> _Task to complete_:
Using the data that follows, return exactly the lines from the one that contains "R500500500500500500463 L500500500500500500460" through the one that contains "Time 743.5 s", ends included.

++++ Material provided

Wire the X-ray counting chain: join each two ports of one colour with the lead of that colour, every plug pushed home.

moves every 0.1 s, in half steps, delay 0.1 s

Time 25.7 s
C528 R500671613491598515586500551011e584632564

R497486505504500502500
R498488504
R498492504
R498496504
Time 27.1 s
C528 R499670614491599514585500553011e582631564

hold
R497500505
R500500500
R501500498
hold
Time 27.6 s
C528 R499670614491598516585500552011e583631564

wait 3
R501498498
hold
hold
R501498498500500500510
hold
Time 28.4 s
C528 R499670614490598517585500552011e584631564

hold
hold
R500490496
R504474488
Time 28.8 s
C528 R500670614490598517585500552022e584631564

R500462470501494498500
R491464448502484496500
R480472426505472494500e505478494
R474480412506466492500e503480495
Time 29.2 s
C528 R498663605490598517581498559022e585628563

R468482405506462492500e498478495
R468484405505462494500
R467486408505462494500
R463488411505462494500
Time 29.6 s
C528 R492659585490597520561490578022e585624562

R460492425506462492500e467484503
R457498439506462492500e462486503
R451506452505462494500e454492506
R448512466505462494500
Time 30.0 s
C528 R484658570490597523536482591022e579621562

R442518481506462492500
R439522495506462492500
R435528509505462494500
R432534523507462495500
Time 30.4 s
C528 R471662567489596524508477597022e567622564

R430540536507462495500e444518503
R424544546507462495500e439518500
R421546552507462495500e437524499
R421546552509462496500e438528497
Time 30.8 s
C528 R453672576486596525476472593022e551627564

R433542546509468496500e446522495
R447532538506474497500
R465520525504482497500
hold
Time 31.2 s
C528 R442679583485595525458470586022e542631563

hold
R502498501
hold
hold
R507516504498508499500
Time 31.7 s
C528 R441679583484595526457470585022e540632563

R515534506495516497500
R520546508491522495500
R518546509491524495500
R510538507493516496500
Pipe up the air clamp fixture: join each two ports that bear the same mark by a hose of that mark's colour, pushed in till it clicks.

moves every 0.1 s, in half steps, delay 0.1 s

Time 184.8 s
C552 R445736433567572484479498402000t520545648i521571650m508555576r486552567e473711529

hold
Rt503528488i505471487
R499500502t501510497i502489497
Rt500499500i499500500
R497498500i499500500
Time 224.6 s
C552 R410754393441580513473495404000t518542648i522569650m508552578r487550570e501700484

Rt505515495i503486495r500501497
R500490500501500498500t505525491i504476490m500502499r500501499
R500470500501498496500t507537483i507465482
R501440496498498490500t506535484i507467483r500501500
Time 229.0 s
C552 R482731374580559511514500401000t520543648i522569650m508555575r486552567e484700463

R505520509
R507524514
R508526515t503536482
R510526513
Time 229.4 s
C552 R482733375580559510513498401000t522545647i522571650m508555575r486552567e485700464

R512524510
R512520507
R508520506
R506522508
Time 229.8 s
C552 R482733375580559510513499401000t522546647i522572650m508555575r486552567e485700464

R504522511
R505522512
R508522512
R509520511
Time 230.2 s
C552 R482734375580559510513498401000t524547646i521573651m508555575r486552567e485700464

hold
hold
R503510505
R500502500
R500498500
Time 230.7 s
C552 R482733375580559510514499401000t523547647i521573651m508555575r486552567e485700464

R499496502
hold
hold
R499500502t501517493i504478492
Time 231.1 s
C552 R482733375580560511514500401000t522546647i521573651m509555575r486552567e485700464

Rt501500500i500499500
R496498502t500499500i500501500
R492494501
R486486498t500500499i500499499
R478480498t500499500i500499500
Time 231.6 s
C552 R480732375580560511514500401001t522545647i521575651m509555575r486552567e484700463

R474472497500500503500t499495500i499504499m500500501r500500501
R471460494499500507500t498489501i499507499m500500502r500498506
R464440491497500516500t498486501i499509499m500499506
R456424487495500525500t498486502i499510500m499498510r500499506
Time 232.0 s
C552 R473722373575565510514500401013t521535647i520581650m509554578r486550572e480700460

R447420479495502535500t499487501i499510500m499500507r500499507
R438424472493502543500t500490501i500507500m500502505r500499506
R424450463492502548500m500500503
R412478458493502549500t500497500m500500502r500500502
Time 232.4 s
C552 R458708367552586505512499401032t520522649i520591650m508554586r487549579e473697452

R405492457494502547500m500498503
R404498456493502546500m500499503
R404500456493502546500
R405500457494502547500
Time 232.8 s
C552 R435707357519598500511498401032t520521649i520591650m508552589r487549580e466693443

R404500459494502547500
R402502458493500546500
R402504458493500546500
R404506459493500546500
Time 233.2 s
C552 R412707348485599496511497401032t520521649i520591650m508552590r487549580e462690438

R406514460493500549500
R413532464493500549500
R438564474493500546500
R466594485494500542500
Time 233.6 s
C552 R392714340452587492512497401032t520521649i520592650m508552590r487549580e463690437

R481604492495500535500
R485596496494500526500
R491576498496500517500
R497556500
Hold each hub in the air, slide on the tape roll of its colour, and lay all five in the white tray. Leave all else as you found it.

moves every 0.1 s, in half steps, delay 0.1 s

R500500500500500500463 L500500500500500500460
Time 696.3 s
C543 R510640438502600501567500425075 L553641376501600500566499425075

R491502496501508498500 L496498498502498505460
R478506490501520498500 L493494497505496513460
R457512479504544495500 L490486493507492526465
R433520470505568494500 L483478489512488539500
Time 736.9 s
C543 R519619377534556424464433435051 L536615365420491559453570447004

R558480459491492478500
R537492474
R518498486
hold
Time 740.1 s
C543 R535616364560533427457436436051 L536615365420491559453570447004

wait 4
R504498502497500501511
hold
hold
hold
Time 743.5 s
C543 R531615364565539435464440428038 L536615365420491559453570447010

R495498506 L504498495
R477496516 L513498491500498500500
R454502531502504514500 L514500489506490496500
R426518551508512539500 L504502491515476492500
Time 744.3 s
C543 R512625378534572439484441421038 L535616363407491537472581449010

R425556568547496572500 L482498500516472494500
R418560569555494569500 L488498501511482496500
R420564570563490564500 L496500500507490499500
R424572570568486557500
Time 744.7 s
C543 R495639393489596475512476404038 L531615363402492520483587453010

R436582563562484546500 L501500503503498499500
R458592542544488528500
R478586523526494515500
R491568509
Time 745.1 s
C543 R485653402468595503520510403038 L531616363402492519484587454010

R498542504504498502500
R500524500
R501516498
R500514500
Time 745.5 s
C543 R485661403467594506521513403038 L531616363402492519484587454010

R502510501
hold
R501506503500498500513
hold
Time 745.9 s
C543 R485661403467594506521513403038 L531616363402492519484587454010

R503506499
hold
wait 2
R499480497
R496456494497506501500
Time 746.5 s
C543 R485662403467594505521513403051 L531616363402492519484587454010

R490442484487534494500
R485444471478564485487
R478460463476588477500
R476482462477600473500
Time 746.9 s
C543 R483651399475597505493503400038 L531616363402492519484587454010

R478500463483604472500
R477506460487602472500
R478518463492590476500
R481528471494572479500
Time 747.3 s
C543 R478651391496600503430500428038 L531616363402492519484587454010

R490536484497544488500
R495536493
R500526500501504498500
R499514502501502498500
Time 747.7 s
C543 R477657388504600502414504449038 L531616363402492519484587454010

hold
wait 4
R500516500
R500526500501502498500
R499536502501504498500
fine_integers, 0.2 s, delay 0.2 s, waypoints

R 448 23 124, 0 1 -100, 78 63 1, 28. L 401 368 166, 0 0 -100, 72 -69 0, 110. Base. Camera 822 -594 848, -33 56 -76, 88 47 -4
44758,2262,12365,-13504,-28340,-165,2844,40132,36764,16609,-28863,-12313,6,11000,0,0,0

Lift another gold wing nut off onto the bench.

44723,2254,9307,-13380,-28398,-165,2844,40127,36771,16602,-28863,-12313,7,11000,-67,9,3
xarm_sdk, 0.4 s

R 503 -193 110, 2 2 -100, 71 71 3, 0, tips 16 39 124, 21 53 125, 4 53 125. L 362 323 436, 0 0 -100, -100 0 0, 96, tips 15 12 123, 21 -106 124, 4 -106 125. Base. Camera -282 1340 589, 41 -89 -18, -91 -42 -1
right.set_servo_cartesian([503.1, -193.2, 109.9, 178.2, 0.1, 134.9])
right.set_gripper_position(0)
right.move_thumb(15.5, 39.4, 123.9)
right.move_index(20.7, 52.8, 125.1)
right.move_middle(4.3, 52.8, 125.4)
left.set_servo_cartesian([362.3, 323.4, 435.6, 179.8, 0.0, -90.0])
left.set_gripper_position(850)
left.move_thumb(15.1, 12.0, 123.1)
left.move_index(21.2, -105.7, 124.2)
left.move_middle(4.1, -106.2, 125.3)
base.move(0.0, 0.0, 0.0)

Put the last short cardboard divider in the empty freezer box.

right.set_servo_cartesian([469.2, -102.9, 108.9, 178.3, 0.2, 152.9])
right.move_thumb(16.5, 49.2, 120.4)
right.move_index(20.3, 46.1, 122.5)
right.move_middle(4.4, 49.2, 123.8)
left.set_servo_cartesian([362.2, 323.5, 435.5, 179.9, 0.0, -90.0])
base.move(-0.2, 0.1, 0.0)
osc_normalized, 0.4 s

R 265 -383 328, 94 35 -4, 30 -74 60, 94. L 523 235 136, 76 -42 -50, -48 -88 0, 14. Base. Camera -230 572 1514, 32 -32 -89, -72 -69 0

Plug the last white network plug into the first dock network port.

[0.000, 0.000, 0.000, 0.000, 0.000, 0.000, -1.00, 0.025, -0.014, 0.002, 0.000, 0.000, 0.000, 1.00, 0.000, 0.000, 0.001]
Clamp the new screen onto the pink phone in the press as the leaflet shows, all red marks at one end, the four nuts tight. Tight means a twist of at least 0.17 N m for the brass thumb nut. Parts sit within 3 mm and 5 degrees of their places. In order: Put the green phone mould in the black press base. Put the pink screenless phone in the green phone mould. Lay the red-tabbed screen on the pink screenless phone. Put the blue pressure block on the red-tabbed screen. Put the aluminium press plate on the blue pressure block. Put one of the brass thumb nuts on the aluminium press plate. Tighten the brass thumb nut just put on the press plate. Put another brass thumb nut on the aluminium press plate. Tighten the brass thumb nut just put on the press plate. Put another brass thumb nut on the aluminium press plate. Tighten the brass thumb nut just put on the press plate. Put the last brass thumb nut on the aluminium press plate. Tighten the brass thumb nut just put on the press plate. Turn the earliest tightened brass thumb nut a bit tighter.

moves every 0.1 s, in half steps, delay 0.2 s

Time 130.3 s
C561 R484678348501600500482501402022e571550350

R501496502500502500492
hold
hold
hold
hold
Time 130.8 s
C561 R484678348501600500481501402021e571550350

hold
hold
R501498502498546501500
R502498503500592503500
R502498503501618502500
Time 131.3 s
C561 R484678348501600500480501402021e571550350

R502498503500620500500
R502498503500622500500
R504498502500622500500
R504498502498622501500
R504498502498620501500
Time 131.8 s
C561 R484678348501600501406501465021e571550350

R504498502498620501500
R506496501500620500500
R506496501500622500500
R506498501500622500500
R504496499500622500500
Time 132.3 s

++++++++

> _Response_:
R500500500500500500463 L500500500500500500460
Time 696.3 s
C543 R510640438502600501567500425075 L553641376501600500566499425075

R491502496501508498500 L496498498502498505460
R478506490501520498500 L493494497505496513460
R457512479504544495500 L490486493507492526465
R433520470505568494500 L483478489512488539500
Time 736.9 s
C543 R519619377534556424464433435051 L536615365420491559453570447004

R558480459491492478500
R537492474
R518498486
hold
Time 740.1 s
C543 R535616364560533427457436436051 L536615365420491559453570447004

wait 4
R504498502497500501511
hold
hold
hold
Time 743.5 s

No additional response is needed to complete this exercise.